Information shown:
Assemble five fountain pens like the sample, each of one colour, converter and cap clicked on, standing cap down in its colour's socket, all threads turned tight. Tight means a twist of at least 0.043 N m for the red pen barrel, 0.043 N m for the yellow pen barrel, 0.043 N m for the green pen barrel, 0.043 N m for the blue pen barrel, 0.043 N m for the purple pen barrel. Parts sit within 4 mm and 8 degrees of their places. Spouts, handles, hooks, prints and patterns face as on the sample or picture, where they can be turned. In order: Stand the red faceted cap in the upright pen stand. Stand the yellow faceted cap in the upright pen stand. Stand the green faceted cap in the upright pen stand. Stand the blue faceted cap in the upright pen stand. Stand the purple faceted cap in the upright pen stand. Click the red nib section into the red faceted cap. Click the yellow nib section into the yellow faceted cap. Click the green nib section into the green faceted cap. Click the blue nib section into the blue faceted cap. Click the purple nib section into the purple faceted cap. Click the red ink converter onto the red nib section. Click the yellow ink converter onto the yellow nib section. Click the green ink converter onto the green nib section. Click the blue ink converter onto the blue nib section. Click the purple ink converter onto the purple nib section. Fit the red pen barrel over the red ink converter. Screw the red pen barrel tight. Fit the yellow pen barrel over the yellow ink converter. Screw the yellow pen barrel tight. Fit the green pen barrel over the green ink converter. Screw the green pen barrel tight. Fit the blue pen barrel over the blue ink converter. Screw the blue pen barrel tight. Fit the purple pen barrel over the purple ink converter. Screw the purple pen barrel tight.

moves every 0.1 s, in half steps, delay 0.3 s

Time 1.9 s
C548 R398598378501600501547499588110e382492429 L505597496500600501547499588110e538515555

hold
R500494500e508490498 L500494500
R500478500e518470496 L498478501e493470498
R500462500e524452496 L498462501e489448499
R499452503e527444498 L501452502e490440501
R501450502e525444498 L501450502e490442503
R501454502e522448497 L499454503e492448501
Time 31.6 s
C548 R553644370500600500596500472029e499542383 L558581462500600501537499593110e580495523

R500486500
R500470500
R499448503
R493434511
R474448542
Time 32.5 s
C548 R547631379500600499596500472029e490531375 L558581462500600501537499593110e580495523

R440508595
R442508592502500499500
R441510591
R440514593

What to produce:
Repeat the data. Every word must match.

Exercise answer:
Assemble five fountain pens like the sample, each of one colour, converter and cap clicked on, standing cap down in its colour's socket, all threads turned tight. Tight means a twist of at least 0.043 N m for the red pen barrel, 0.043 N m for the yellow pen barrel, 0.043 N m for the green pen barrel, 0.043 N m for the blue pen barrel, 0.043 N m for the purple pen barrel. Parts sit within 4 mm and 8 degrees of their places. Spouts, handles, hooks, prints and patterns face as on the sample or picture, where they can be turned. In order: Stand the red faceted cap in the upright pen stand. Stand the yellow faceted cap in the upright pen stand. Stand the green faceted cap in the upright pen stand. Stand the blue faceted cap in the upright pen stand. Stand the purple faceted cap in the upright pen stand. Click the red nib section into the red faceted cap. Click the yellow nib section into the yellow faceted cap. Click the green nib section into the green faceted cap. Click the blue nib section into the blue faceted cap. Click the purple nib section into the purple faceted cap. Click the red ink converter onto the red nib section. Click the yellow ink converter onto the yellow nib section. Click the green ink converter onto the green nib section. Click the blue ink converter onto the blue nib section. Click the purple ink converter onto the purple nib section. Fit the red pen barrel over the red ink converter. Screw the red pen barrel tight. Fit the yellow pen barrel over the yellow ink converter. Screw the yellow pen barrel tight. Fit the green pen barrel over the green ink converter. Screw the green pen barrel tight. Fit the blue pen barrel over the blue ink converter. Screw the blue pen barrel tight. Fit the purple pen barrel over the purple ink converter. Screw the purple pen barrel tight.

moves every 0.1 s, in half steps, delay 0.3 s

Time 1.9 s
C548 R398598378501600501547499588110e382492429 L505597496500600501547499588110e538515555

hold
R500494500e508490498 L500494500
R500478500e518470496 L498478501e493470498
R500462500e524452496 L498462501e489448499
R499452503e527444498 L501452502e490440501
R501450502e525444498 L501450502e490442503
R501454502e522448497 L499454503e492448501
Time 31.6 s
C548 R553644370500600500596500472029e499542383 L558581462500600501537499593110e580495523

R500486500
R500470500
R499448503
R493434511
R474448542
Time 32.5 s
C548 R547631379500600499596500472029e490531375 L558581462500600501537499593110e580495523

R440508595
R442508592502500499500
R441510591
R440514593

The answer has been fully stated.